Banking on Climate Chaos 2025 found NatWest provided $2.7 billion (£2 billion) in fossil fuel finance in 2024.

NatWest has also recently softened its fossil fuel lending rules. Reuters reported in February 2026 that the bank removed restrictions on some reserve-based lending for oil and gas exploration, including for new customers and companies without climate-aligned transition plans. ShareAction criticised the move as a step backwards.

To its credit, NatWest has set a £200 billion climate and transition finance target and says it wants to support customers through the transition. But for ethical banking customers, the concern is whether transition finance is matched by firm limits on continued fossil fuel expansion.

Why fossil fuel policies can be misleading

Many big banks now say they will not directly finance new oil and gas projects. That sounds significant – and in some cases it is progress.

But campaigners argue it leaves a major loophole. Most fossil fuel finance is not direct project finance.
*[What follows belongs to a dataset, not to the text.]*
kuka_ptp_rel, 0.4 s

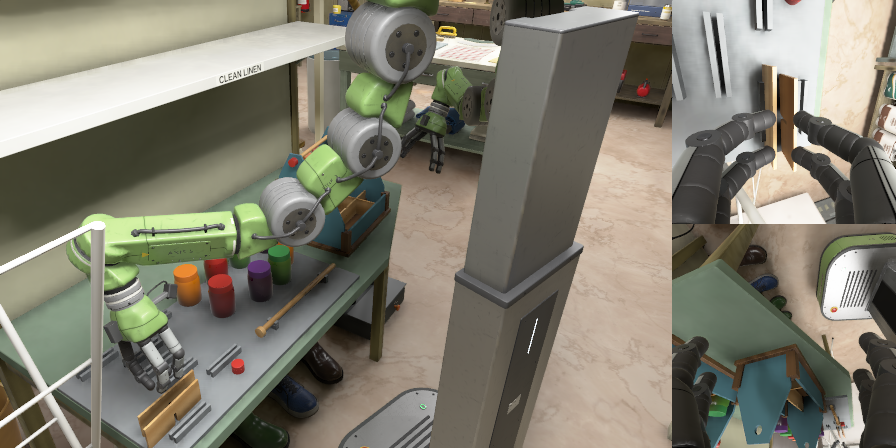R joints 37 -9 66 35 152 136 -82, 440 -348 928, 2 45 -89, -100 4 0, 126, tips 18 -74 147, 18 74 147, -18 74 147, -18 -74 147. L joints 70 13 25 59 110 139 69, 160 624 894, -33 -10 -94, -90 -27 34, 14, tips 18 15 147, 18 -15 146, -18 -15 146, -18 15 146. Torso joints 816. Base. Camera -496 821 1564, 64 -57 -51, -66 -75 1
It is general finance to the companies developing new oil, gas and coal projects. BankTrack says project finance made up just 6.4 per cent of fossil fuel finance between 2021 and 2024, while general corporate finance made up 93.6 per cent.
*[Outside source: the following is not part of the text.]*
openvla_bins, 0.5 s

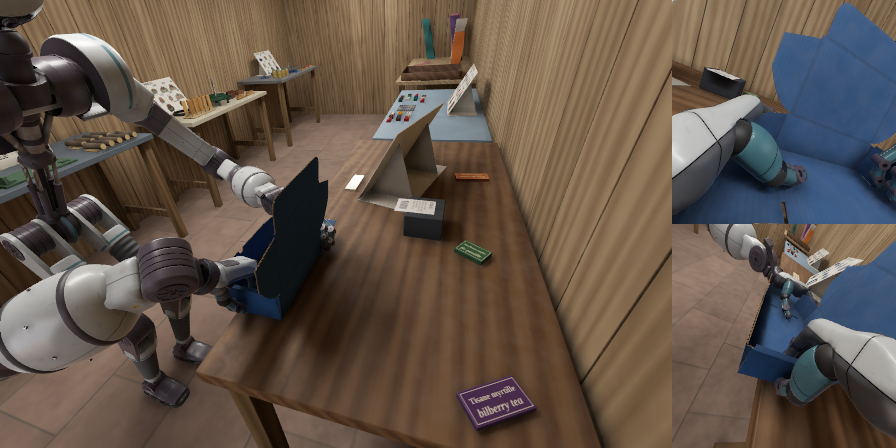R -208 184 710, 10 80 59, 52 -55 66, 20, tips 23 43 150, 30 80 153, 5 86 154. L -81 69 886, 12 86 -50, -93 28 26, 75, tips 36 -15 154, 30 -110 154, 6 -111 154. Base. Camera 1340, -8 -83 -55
That is why ethical banking campaigners increasingly focus on whether banks finance companies expanding fossil fuels, not only whether they finance specific projects.
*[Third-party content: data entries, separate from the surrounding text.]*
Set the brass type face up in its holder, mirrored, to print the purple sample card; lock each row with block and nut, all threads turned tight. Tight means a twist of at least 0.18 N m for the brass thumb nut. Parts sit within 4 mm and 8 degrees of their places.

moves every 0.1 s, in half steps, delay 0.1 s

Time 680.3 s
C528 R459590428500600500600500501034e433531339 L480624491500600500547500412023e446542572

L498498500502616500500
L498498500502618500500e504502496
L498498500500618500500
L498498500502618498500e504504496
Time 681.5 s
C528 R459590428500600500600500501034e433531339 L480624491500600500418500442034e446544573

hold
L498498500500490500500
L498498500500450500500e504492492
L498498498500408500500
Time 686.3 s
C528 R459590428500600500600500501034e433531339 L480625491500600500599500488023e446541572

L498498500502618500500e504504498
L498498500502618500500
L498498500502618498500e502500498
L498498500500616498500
Where to move your money for good

Switching bank is one of the simplest ways to bring your money more closely in line with your values.

A typical monthly salary removed from one of the Big Five and instead banked with a more environmentally-friendly provider ultimately means reducing the flow of finance to destructive industries such as fossil fuels and deforestation.

Ethical banks and building societies avoid investing in environmentally harmful or otherwise unethical industries, treat their staff and customers fairly, and pay their share of tax. The gold standard in ethical banking is Triodos Bank,  which goes further than simply avoiding the bad stuff – it only invests your money to make a positive impact on the planet and society.

For ethical current accounts, we also like Nationwide Building Society and The Co-operative Bank as well as digital challengers such as Starling Bank

For ethical savings accounts, we like the above as well as Charity Bank, Coventry Building SocietyEcology Building Society, Gatehouse Bank and Tandem Bank.